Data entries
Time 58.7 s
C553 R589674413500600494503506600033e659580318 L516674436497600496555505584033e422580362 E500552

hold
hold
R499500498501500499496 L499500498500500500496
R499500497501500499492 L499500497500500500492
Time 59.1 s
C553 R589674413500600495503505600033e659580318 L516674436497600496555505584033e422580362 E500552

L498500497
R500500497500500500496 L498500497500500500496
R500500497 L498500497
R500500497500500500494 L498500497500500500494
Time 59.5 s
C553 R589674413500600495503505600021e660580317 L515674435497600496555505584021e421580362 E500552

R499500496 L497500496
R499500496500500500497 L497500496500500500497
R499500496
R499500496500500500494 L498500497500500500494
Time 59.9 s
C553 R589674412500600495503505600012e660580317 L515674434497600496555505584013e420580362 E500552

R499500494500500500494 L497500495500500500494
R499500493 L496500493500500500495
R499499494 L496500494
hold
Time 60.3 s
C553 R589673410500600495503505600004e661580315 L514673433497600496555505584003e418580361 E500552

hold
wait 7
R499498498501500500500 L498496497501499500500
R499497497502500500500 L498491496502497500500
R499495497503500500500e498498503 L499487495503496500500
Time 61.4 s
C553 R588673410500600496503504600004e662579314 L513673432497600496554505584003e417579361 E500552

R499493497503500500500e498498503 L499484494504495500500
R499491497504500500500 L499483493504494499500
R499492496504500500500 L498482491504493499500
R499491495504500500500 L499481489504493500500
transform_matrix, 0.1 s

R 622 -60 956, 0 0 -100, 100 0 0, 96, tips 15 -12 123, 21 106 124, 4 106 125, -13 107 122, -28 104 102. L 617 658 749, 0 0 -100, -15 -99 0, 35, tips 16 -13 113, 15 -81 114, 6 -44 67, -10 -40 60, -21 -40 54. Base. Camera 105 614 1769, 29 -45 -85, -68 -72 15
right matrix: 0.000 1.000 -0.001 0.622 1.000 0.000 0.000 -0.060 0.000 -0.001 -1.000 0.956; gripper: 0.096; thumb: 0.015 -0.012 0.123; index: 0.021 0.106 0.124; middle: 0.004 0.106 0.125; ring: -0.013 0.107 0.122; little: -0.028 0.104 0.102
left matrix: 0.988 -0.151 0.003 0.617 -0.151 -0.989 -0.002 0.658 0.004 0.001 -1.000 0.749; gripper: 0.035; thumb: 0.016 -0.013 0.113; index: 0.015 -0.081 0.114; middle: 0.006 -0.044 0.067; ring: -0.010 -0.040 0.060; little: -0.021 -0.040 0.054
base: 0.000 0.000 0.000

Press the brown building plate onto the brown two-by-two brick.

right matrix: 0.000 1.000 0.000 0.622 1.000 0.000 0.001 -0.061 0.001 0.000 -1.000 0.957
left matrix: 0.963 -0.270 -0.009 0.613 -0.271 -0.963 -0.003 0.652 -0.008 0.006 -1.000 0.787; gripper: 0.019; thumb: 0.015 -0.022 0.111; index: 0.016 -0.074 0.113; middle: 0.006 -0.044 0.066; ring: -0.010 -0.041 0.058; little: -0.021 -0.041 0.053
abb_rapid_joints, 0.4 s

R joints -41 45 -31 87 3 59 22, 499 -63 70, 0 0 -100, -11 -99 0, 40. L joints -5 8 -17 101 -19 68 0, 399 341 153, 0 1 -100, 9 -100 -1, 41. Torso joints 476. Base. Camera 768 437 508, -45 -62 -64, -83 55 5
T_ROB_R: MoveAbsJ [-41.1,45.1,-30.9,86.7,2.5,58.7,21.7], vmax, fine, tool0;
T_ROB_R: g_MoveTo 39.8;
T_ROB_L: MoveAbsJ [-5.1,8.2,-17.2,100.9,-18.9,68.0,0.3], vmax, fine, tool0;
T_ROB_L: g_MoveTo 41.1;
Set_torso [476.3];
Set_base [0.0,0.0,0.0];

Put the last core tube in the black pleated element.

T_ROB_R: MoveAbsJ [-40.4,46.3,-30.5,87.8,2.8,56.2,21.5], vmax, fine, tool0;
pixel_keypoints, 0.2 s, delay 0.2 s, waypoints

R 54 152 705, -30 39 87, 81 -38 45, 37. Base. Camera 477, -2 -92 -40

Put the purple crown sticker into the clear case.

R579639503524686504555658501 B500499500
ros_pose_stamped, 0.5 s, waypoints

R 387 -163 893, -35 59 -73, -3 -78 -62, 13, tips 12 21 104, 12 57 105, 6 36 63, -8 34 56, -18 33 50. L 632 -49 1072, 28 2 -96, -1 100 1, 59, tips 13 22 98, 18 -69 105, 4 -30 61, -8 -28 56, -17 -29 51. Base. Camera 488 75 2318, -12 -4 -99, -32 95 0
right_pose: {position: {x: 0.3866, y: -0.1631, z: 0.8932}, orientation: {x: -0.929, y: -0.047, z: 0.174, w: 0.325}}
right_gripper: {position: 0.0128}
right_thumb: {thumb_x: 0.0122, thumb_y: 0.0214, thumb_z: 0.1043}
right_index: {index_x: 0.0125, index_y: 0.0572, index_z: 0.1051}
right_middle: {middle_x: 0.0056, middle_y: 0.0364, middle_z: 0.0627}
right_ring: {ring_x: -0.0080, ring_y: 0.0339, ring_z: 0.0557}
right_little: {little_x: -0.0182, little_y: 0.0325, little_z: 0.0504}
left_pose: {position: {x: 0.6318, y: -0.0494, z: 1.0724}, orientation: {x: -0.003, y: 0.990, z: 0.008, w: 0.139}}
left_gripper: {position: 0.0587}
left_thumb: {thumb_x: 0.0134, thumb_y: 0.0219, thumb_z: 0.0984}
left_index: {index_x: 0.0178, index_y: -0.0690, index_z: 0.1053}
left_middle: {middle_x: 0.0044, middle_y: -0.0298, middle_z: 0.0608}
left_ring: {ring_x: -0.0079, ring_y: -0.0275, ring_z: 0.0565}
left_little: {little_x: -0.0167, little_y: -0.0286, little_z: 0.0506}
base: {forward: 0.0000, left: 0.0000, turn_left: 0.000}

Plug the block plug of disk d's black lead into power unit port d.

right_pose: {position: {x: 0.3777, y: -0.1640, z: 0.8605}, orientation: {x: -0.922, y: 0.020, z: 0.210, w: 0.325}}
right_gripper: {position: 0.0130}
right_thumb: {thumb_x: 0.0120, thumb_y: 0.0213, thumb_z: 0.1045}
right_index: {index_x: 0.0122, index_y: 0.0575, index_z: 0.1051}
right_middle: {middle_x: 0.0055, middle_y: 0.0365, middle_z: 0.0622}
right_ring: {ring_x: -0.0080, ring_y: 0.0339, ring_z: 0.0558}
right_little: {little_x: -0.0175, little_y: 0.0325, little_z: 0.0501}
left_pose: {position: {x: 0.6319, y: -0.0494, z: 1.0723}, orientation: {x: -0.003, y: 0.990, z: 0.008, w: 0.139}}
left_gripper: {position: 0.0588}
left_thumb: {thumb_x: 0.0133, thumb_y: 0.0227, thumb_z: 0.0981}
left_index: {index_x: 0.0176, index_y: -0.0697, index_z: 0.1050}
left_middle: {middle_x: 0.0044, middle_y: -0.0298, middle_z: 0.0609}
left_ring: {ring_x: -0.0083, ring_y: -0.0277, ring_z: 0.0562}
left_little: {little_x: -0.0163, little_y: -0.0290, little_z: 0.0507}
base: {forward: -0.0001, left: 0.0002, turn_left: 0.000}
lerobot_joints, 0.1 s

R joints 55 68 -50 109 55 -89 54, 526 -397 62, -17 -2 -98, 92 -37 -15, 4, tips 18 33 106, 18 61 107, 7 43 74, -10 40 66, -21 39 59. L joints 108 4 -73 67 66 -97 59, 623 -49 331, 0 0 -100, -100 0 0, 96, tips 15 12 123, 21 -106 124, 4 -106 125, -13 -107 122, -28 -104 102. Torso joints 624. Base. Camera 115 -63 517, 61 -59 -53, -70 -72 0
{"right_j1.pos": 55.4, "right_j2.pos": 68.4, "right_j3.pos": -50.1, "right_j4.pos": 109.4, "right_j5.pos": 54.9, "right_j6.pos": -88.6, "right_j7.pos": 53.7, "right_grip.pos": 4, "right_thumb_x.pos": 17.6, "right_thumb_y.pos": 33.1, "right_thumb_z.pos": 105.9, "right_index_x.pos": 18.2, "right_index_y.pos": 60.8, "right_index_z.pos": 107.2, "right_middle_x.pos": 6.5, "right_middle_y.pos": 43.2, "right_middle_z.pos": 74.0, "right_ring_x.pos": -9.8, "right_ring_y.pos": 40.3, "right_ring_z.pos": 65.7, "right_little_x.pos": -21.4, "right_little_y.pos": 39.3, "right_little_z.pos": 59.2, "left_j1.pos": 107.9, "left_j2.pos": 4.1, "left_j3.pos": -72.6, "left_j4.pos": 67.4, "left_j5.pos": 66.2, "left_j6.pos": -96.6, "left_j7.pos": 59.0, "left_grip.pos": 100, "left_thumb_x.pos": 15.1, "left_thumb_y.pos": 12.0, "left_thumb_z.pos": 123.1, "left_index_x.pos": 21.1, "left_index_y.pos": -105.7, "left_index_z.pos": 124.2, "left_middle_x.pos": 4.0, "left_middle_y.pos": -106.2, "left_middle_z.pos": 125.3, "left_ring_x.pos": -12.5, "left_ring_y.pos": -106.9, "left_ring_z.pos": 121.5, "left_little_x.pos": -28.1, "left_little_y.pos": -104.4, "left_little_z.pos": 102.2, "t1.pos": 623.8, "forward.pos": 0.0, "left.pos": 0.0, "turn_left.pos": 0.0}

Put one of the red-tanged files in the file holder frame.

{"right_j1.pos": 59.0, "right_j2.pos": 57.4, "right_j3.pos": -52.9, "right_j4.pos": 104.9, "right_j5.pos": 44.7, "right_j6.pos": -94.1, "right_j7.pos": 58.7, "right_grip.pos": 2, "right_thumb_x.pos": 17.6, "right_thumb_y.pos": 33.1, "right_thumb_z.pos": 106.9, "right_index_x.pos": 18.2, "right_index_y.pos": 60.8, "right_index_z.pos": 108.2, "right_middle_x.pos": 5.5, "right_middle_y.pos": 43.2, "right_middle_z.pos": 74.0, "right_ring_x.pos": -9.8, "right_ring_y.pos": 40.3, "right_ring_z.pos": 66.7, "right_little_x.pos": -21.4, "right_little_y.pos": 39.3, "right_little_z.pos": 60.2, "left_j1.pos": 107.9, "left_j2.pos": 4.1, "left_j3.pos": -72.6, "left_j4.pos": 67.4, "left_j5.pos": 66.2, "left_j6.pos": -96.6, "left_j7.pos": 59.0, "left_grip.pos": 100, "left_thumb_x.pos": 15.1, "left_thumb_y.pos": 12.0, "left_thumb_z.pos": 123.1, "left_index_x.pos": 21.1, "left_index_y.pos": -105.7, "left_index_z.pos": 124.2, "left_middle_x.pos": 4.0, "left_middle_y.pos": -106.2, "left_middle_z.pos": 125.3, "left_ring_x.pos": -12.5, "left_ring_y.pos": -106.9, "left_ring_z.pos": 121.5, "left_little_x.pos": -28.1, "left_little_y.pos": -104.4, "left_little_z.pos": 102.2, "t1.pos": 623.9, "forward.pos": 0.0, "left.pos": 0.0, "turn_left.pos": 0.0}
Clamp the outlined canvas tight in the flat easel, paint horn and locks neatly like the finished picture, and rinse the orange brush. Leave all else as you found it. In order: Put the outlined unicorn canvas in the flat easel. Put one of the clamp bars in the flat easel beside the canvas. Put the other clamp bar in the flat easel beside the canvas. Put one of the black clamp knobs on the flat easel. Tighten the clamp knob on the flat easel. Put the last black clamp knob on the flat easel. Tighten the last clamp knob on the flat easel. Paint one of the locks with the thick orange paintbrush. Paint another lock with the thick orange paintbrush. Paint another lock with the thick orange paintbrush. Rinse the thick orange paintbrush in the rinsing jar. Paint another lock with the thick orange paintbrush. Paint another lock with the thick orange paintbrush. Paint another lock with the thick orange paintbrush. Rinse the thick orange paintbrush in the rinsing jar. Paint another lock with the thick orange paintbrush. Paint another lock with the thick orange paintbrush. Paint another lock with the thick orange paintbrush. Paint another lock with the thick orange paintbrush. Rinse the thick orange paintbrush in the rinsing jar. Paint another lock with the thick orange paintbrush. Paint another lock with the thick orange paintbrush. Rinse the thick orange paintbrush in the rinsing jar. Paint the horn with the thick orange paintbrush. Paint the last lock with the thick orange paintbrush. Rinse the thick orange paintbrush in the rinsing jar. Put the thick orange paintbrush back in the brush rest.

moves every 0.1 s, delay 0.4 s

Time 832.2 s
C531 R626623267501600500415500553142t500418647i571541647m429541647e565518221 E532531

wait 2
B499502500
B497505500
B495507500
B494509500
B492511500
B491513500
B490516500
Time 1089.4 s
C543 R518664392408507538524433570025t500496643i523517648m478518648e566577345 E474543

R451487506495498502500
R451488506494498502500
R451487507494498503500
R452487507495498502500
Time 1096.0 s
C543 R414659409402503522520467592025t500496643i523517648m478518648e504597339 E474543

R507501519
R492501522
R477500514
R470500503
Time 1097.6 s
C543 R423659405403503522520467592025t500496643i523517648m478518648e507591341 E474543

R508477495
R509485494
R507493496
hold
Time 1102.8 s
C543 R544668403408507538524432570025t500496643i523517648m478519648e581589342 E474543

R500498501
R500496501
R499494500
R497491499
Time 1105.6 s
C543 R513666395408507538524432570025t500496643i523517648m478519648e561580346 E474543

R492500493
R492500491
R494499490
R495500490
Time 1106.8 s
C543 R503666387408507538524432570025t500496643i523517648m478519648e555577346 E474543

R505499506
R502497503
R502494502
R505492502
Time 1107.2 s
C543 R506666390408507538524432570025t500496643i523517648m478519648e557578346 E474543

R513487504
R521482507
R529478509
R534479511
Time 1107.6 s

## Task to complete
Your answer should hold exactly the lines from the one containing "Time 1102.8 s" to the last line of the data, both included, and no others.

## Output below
Time 1102.8 s
C543 R544668403408507538524432570025t500496643i523517648m478519648e581589342 E474543

R500498501
R500496501
R499494500
R497491499
Time 1105.6 s
C543 R513666395408507538524432570025t500496643i523517648m478519648e561580346 E474543

R492500493
R492500491
R494499490
R495500490
Time 1106.8 s
C543 R503666387408507538524432570025t500496643i523517648m478519648e555577346 E474543

R505499506
R502497503
R502494502
R505492502
Time 1107.2 s
C543 R506666390408507538524432570025t500496643i523517648m478519648e557578346 E474543

R513487504
R521482507
R529478509
R534479511
Time 1107.6 s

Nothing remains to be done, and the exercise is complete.